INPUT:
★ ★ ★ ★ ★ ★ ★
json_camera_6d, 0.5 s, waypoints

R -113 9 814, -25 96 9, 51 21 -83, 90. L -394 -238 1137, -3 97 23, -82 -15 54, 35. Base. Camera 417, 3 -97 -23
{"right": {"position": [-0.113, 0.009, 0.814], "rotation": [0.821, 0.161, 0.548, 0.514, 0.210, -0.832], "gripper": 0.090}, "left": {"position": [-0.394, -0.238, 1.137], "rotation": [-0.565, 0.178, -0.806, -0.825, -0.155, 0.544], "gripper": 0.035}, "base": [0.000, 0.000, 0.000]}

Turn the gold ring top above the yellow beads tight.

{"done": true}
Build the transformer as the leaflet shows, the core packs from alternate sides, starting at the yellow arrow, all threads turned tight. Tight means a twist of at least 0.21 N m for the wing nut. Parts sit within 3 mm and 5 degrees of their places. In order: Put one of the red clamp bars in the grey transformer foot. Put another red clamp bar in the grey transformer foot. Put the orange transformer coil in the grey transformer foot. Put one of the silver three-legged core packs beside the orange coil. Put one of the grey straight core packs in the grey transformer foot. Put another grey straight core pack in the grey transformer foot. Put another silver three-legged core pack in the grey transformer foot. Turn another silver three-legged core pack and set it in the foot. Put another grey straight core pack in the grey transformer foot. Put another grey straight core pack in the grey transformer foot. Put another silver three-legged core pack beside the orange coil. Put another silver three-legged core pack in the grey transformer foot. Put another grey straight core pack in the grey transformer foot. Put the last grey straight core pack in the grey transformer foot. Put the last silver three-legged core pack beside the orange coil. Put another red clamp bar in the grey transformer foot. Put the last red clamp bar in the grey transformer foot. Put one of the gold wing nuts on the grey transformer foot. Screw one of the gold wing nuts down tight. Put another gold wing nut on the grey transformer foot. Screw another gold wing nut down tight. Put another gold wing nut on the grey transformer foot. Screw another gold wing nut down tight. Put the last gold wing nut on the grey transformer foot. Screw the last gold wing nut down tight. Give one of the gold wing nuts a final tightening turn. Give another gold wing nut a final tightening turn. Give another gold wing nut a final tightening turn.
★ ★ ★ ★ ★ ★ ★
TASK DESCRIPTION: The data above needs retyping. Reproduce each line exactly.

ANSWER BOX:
json_camera_6d, 0.5 s, waypoints

R -113 9 814, -25 96 9, 51 21 -83, 90. L -394 -238 1137, -3 97 23, -82 -15 54, 35. Base. Camera 417, 3 -97 -23
{"right": {"position": [-0.113, 0.009, 0.814], "rotation": [0.821, 0.161, 0.548, 0.514, 0.210, -0.832], "gripper": 0.090}, "left": {"position": [-0.394, -0.238, 1.137], "rotation": [-0.565, 0.178, -0.806, -0.825, -0.155, 0.544], "gripper": 0.035}, "base": [0.000, 0.000, 0.000]}

Turn the gold ring top above the yellow beads tight.

{"done": true}
Build the transformer as the leaflet shows, the core packs from alternate sides, starting at the yellow arrow, all threads turned tight. Tight means a twist of at least 0.21 N m for the wing nut. Parts sit within 3 mm and 5 degrees of their places. In order: Put one of the red clamp bars in the grey transformer foot. Put another red clamp bar in the grey transformer foot. Put the orange transformer coil in the grey transformer foot. Put one of the silver three-legged core packs beside the orange coil. Put one of the grey straight core packs in the grey transformer foot. Put another grey straight core pack in the grey transformer foot. Put another silver three-legged core pack in the grey transformer foot. Turn another silver three-legged core pack and set it in the foot. Put another grey straight core pack in the grey transformer foot. Put another grey straight core pack in the grey transformer foot. Put another silver three-legged core pack beside the orange coil. Put another silver three-legged core pack in the grey transformer foot. Put another grey straight core pack in the grey transformer foot. Put the last grey straight core pack in the grey transformer foot. Put the last silver three-legged core pack beside the orange coil. Put another red clamp bar in the grey transformer foot. Put the last red clamp bar in the grey transformer foot. Put one of the gold wing nuts on the grey transformer foot. Screw one of the gold wing nuts down tight. Put another gold wing nut on the grey transformer foot. Screw another gold wing nut down tight. Put another gold wing nut on the grey transformer foot. Screw another gold wing nut down tight. Put the last gold wing nut on the grey transformer foot. Screw the last gold wing nut down tight. Give one of the gold wing nuts a final tightening turn. Give another gold wing nut a final tightening turn. Give another gold wing nut a final tightening turn.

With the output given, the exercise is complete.